In seguito, la legge Coppino varata nel 1877, introdusse altre novità, innalzò a tre anni l’obbligo scolastico esteso a ragazzi e ragazze e impose alla fine del biennio un anno di corso serale o festivo, obbligatorio, sanzionando le famiglie che non lo rispettavano.
Materie previste erano: l’insegnamento dell’italiano e della matematica, elementi relativi ai doveri dell’uomo e del cittadino, potenziate inoltre, le materie scientifiche.
La riforma Gentile del 1923 recò innovazioni rilevanti alla scuola italiana.
L’obbligo di frequenza scolastica fu esteso fino agli anni 14, il grado elementare divenne di cinque anni, fu annesso un ulteriore grado preparatorio prima di quello elementare, ma non obbligatorio, cd. scuola materna, della durata di tre anni a carattere ricreativo e teso a disciplinare le prime manifestazioni dell’intelligenza e della socialità del bambino[2].

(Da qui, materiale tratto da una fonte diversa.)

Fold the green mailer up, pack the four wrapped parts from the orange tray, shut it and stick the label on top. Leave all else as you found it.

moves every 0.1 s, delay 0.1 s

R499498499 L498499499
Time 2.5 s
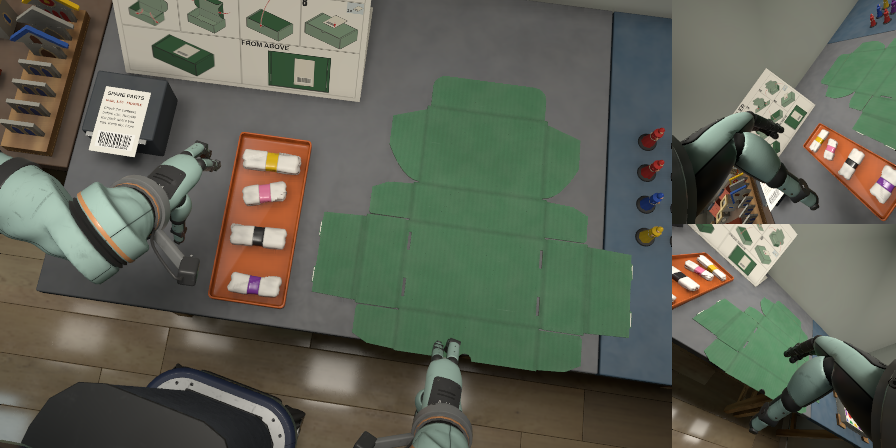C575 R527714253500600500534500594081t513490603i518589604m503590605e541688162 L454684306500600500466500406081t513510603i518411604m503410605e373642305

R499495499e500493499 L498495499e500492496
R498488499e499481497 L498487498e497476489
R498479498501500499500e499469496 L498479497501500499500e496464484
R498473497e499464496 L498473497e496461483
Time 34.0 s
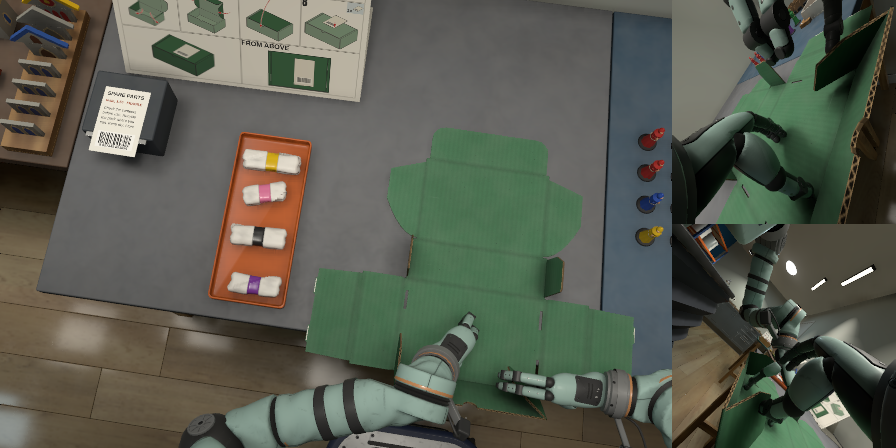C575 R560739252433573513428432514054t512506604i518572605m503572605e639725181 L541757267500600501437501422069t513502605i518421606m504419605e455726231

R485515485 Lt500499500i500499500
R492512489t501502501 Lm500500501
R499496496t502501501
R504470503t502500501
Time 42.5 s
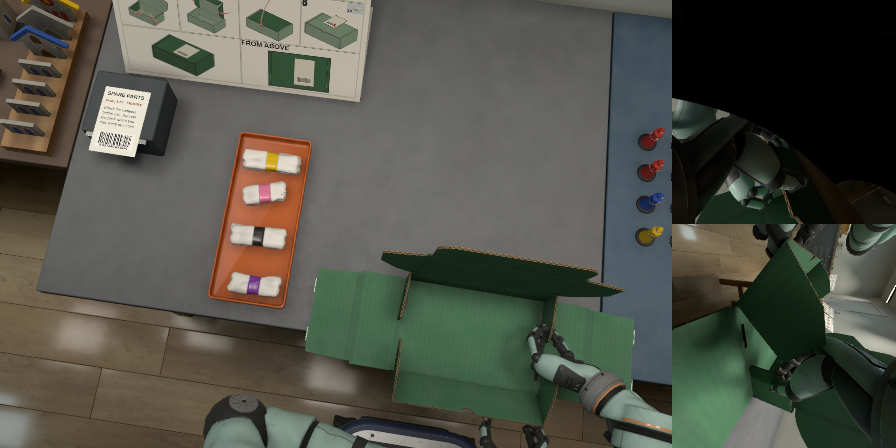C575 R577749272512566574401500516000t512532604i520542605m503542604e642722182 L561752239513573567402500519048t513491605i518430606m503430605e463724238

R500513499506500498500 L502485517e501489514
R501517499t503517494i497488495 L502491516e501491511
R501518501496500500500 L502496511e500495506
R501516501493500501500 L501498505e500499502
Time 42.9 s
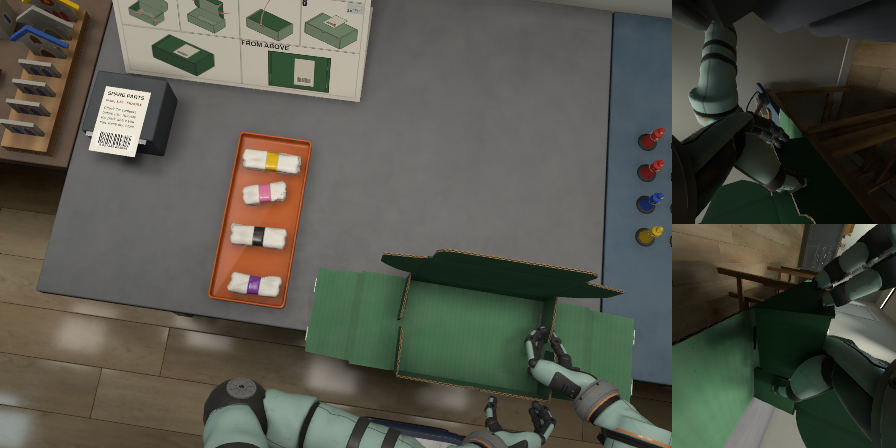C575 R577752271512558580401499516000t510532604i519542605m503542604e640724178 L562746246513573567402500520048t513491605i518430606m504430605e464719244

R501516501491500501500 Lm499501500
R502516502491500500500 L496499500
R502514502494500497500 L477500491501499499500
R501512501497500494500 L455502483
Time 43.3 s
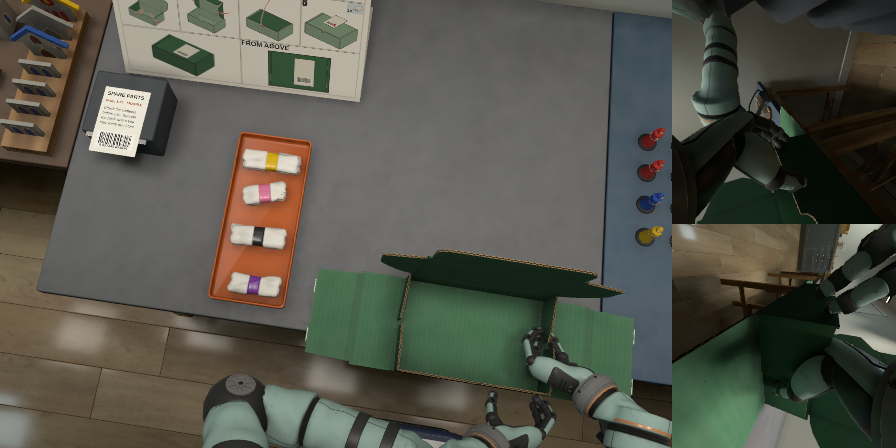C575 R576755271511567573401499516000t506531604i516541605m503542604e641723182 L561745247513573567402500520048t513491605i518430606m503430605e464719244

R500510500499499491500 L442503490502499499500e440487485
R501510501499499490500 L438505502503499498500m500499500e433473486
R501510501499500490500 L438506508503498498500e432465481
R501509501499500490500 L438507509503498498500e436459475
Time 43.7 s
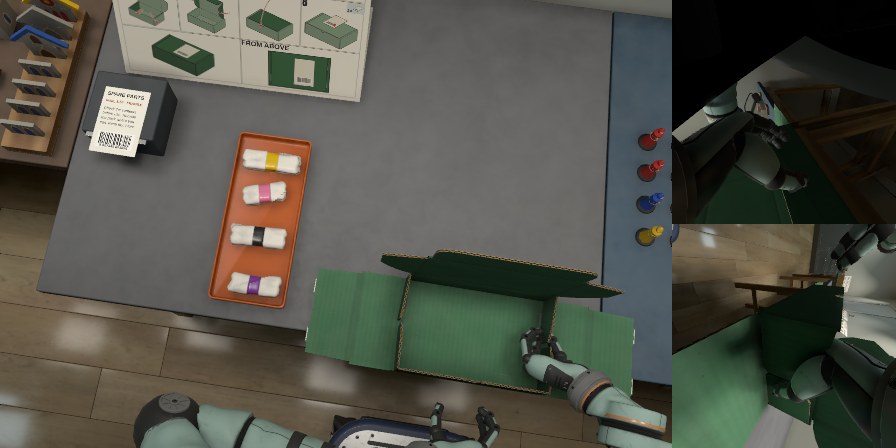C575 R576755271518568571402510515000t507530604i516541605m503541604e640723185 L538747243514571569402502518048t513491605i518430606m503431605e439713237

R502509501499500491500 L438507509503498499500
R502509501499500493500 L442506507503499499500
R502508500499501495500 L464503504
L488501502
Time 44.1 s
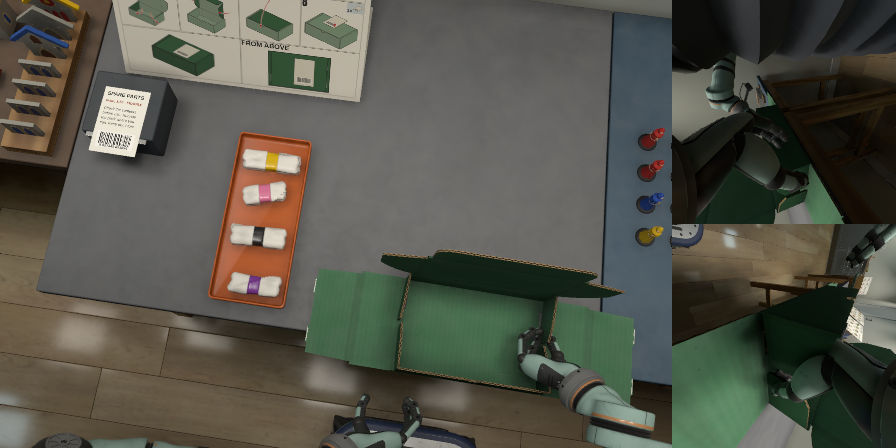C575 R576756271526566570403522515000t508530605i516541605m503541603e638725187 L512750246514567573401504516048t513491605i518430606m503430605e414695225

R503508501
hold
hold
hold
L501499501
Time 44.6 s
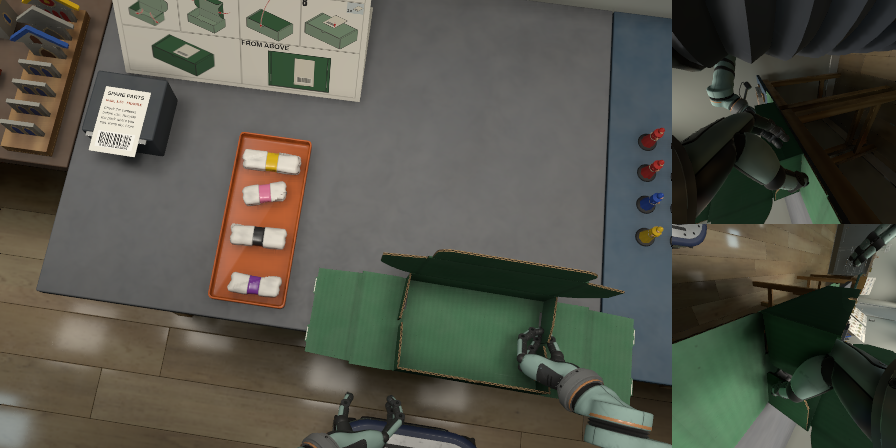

Di talché, al termine della scuola elementare si poteva scegliere, previo esame di ammissione, il ginnasio che dava poi accesso ai licei classico, scientifico e femminile, oppure, in alternativa, l’istituto tecnico o quello magistrale.
La scuola complementare, di durata triennale e senza esame di ammissione, era la scelta per tutti quei ragazzi che non avevano la possibilità o la volontà di proseguire gli studi.
La Costituzione del 1948 nella prima parte, dedica ai diritti e doveri del cittadino, in particolare tra i rapporti etico-sociali, gli articoli 33 e 34, occupandosi dell’istruzione scolastica.
In primis, ai sensi dell’articolo 33 della Costituzione: “L’arte e la scienza sono libere e libero ne è l’insegnamento.”
La Repubblica legifera in materia di istruzione, istituendo scuole statali per ogni ordine e grado. È prescritto, poi, un esame di Stato per l’ammissione ai vari ordini e gradi di scuole e/o per la conclusione di essi, e per l’abilitazione all’esercizio professionale.
La libertà dell’arte e della scienza, precisazione del più ampio principio relativo alla libertà di espressione e di pensiero, sancito ai sensi dell’art. 21 Cost., rappresentano la manifestazione delle proprie scelte ed ispirazioni, escludendo così che lo Stato possa imporre una specifica forma e/o modalità di manifestazione.
In Italia, la libertà d’insegnamento, di cui all’articolo 33 della Costituzione, denota l’opportunità per il docente di scegliere il modo, le modalità e il metodo con cui impostare la lezione, oltre che rafforza il concetto della libertà dell’insegnante di poter manifestare il proprio pensiero.
Riguardo a tale libertà personale inviolabile, esiste comunque un limite di carattere generale, che consiste nel rispetto della considerazione e del pensiero dei singoli alunni e del buon costume.
A livello comunitario l’articolo 13 della Carta dei diritti fondamentali dell’Unione Europea recita che: “Le arti e la ricerca scientifica sono libere. La libertà accademica è rispettata“[3].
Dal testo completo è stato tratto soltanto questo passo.